2020 vs 2008: What changed, what didn’t
Last year 2020 was a replica of what occurred in 2008, Sanghavi stated, drawing parallels among the two important drawdown periods. Both occasions, markets witnessed massive corrections and panic was at its peak. During such occasions, institutions globally invested their surplus money. “While looking at certain liquidity parameters, during 2008-09, we saw liquidity was at its highest in 2009 and then it got stabilised. Now, 2018-2020 has been a period of slack and now we are seeing a rebound from an overall perspective,” he stated.
Sanghavi advised that 1 will have to element in the improve in the general GDP, as India moves toward the Prime Minister’s dream of attaining a $5 trillion dollar economy. India has currently crossed the $2.7 dollar economy, so far. “The vision which we are trying to achieve is leading to a lot of surplus money in the ecosystem,” he added.

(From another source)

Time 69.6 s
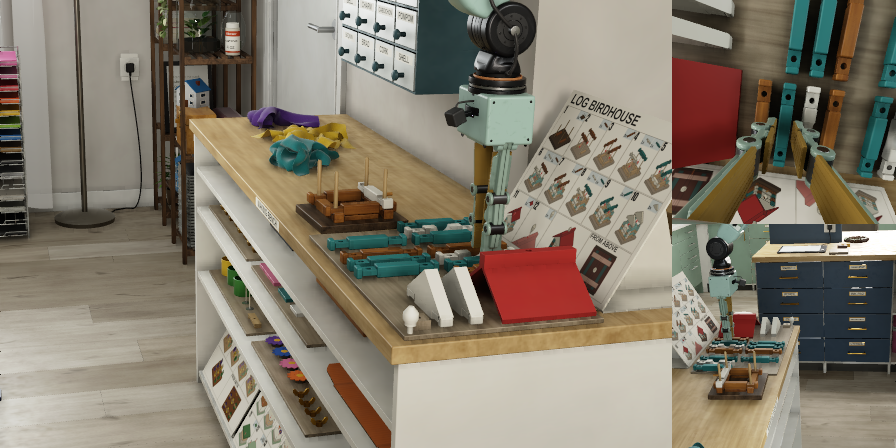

From a extended-term viewpoint, Sanghavi believes that this is the proper time for the investors to enter the stock markets as international liquidity has been at its highest. After rallying to the all-time highs, equity benchmarks succumbed to profit-booking. From the record higher hit yesterday, BSE Sensex has tumbled 1,045 points or 2 per cent on Friday, even though the broader Nifty index plunged to 14,453, falling more than 300 points.